Gracie Barra Bristol, (BJJ), Can Sönmez, Bristol, UK - 18/08/2011
I keep mentioning how much I dislike passing the guard. Tonight, I can be slightly less whiny: if I have to pass the guard, I prefer to pass the half guard. If you have a particular preference for passing the guard, then it is worth trying to get to that position in order to pass. Of course, that's easier said than done.
As I discussed last week, on top you are looking to get head control and an underhook, similar to top side control. If you can't get the underhook, keep your elbow close to their hip, so they can't underhook you. Sprawl back on one leg, so you are dropping your hips and putting maximum weight onto them. You also don't want to be too high, as that may give them space to shrimp and recover full guard.
If you are able to get the cross-face and an underhook, there is now the option of generating lots of shoulder pressure. This is my favourite way to pass the half guard. Drive your shoulder into their head, which should cause them to turn their head. Your head goes on the other side, locking their head into place. It should now become hard for them to move, because their head is stuck.

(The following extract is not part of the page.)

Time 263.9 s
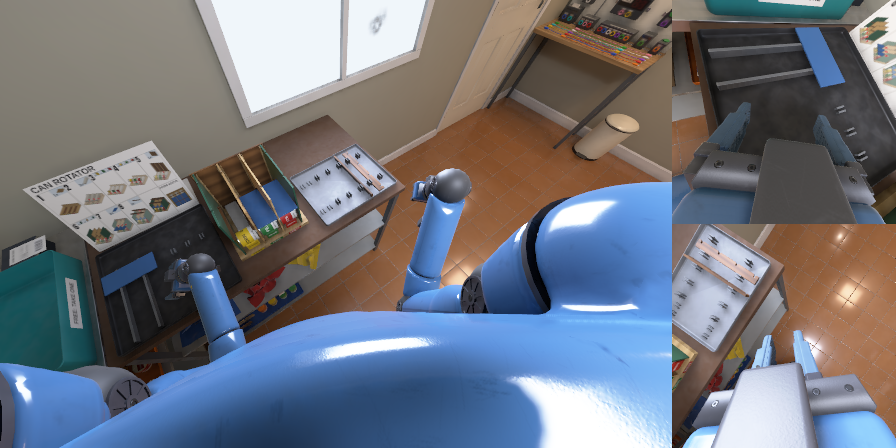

From here, come up on your feet so that all your weight is driving through your shoulder. Even if you're small, this should maximise your weight. I'm only 64kgs, but if I can get all of that weight against somebody's head, it becomes more significant. From there, bounce your trapped knee to wriggle it free. As soon as it is clear, twist and put that knee on the mat. You can then kick their leg off your foot: some people prefer to kick the top leg, but I would generally go for the bottom leg.
If that doesn't work, you have several options. You could try circling your free foot backwards, to hook over their inner thigh: in Xande's version of the pass from the picture, he starts off with that hook in place. This should help to press down on their thigh to make some space, in order to pull your trapped leg loose. Alternatively, you could try to distract your opponent, by attacking their upper body: for example, go for a bent armlock. If you can get them to start worrying about the submission rather than keeping their legs locked, you may be able to work the pass more easily.

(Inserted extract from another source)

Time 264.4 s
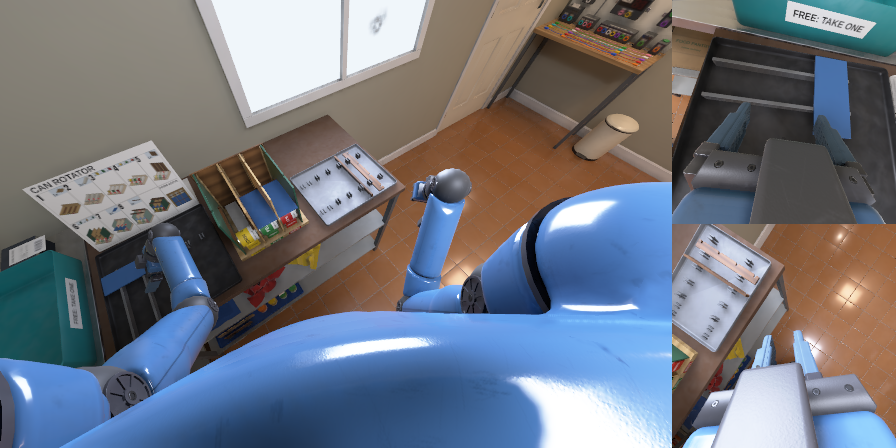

Sometimes they might have got up onto their side, going for their own underhook. If you aren't able to establish your underhook, use a whizzer instead. From there, drive into their chest with your own, in order to flatten them out. You can then crossface, and work to get your underhook.
If they keep blocking your cross-face, as I taught last week, then you can just use your head instead. Bring your would-be cross facing arm towards their leg, putting your head on the same side. Trap their skull with your own, pressing towards them. Like earlier, you again then come up on your toes, slide the knee through, put it on the mat, then secure their leg to get free.

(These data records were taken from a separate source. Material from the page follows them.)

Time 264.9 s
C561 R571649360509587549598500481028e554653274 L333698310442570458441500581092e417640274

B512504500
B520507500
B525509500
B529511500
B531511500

If you find that you keep getting stuck in the lockdown, don't worry: there is a simple method for working back to a standard half guard. First off, you can avoid the situation by making sure your lower leg is curled back. That will put it out of reach for the purposes of a lockdown. You can also just bring your foot close to their bum. If it is too late for that, grab their hips and shift downwards. Keep shifting backwards until you can circle your leg out of their lockdown, then move back up. Again, make sure your leg is curled out of reach, or they'll be able to put you right back in the lockdown.
Alternatively, Ed Beneville includes this option in Passing the Guard. Move down and put your head on their hip, trapped leg side. Move you free leg back, driving your hips down. Reach under their upper legs, then lock your arms together. When you've taken out all the slack in their lockdown, put your head on the other side. Shift your chest down, then kick back with your trapped leg (or simply straighten it, depending on how much purchase they still have on your leg). Pass from there by moving around, making sure to keep their hips locked to the mat, driving your shoulder into them..
This can also work from a standard half guard. Shifting down to their hips and wrapping under the legs is safer, but slightly less effective. The more risky, but also more powerful option is to bring one arm inside. The danger there is that if you're sloppy, they might be able to work for a triangle.
With specific sparring, I instituted a roll for the first round that you weren't allowed to bring your knee across, as that is a slightly different half guard, requiring a slightly different pass. As it turned it, that was a great lesson for me personally. As Geeza was there, I sparred with him, but discovered that I rely quite heavily on the knee shield. I kept having to stop myself sliding the knee across.
Geeza suggested that a good alternative was to hook with your outside leg, but use your instep to further wrap around their leg. If you can get comfortable just using that for control, it frees up your other leg. I made sure to try that with the next person I sparred: something I'll also be looking to keep working on in the future.